In this experiment, the "major axis" was set to 0.1mm, and the "minor axis" was set to 0.05 mm. The adhesion strength of the CFRP material (member S) after the roughening treatment was confirmed by fixing the interval dimension in the width direction to 0.05mm and changing the interval dimension in the longitudinal direction.

The adhesion strength was measured by adhering the CFRP material (member S) to a 10mm diameter round stainless steel rod obtained by sandblasting the surface (#180, distance 10mm and 5 seconds) with an epoxy adhesive (Nagase Chemtex dentte XNR3324/XNH3324 (two-liquid type)), leaving the round rod at 100 ℃ for 0.5 hour, and then measuring the force (N) at which the round rod was peeled from the CFRP material (member S) by stretching. The experimental results are shown in table 1 and fig. 8.

[ TABLE 1 ]

The adhesion strength without roughening the surface of the CFRP material (component S) was 785.2N. As shown in the experimental results, if the interval dimension in the longitudinal direction is too short, the adhesion strength becomes small as compared with the case where the roughening treatment is not performed. Further, if the longitudinal interval is made longer, the adhesion strength is almost the same as that in the case where the roughening treatment is not performed, and the roughening treatment does not make sense.

Therefore, by setting the ratio of the longitudinal interval dimension to the major axis of the concave portion X to 25% to 800%, the adhesion strength can be improved as compared with the case where the roughening treatment is not performed.

Further, it is preferable to set the ratio of the longitudinal interval dimension to the major axis of the concave portion X to 50% or more and 650% or less, because the adhesion strength can be improved by 10% or more as compared with the case where the roughening treatment is not performed.

Further, it is more preferable to set the ratio of the longitudinal interval dimension to the major axis of the concave portion X to 75% or more and 450% or less, because the adhesion strength can be improved by 20% or more as compared with the case where the roughening treatment is not performed.

Further, as is clear from the results of other experiments, regarding the relationship between the width-direction interval dimension and the adhesive strength, if it is assumed that the width-direction interval dimension is larger than zero, the width-direction interval dimension does not affect the adhesive strength.

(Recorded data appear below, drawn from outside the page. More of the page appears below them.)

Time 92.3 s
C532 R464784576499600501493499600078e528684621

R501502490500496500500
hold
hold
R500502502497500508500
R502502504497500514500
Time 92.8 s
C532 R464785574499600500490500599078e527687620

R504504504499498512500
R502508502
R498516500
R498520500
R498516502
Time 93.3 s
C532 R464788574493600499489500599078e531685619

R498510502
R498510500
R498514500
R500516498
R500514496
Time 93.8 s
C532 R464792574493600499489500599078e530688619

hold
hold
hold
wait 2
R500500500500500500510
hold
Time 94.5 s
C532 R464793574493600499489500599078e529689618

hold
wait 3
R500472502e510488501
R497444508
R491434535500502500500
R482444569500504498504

In addition, although the CFRP material S having the carbon fiber in one direction is used at this time, even when the CFRP material S in which the carbon fibers are woven in a plain or twill pattern in the vertical direction is used, the adhesion strength can be improved as long as the conditions at this time are satisfied.

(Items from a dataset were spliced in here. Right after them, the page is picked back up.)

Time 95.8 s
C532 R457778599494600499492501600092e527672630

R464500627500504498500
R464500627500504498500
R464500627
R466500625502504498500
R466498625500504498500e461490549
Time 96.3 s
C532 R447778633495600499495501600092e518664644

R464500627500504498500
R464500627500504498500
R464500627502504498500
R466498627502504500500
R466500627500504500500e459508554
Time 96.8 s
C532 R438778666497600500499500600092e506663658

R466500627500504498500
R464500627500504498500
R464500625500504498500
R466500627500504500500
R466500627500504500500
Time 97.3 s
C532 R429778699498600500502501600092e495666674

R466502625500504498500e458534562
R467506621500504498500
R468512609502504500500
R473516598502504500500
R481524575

The same applies to FRP materials using fiber materials other than carbon, for example, glass fibers, ceramic fibers, aramid fibers, aluminum fibers, cellulose nanofibers, and the like.

It is also understood that even if the directions of the major and minor diameters of the concave portions X are reversed, the relationship between the ratio of the vertical distance dimension to the "minor diameter" of the concave portions X and the adhesion strength is the same as the above relationship.

The embodiments disclosed herein are illustrative in all respects and should not be considered restrictive. The scope of the present invention is defined not by the above description but by the claims, and is intended to include all modifications within the meaning and scope equivalent to the claims.

Description of the symbols

10 … laser irradiation device, 12 … laser light source, 14 … light-gathering piece

100 … front half, 102 … middle part, 104 … back half

L … laser beam, F … focal position, S … (roughened) part, T … (of part S) surface, X … recess, B … background current, Y … adhesive, K … inclined portion.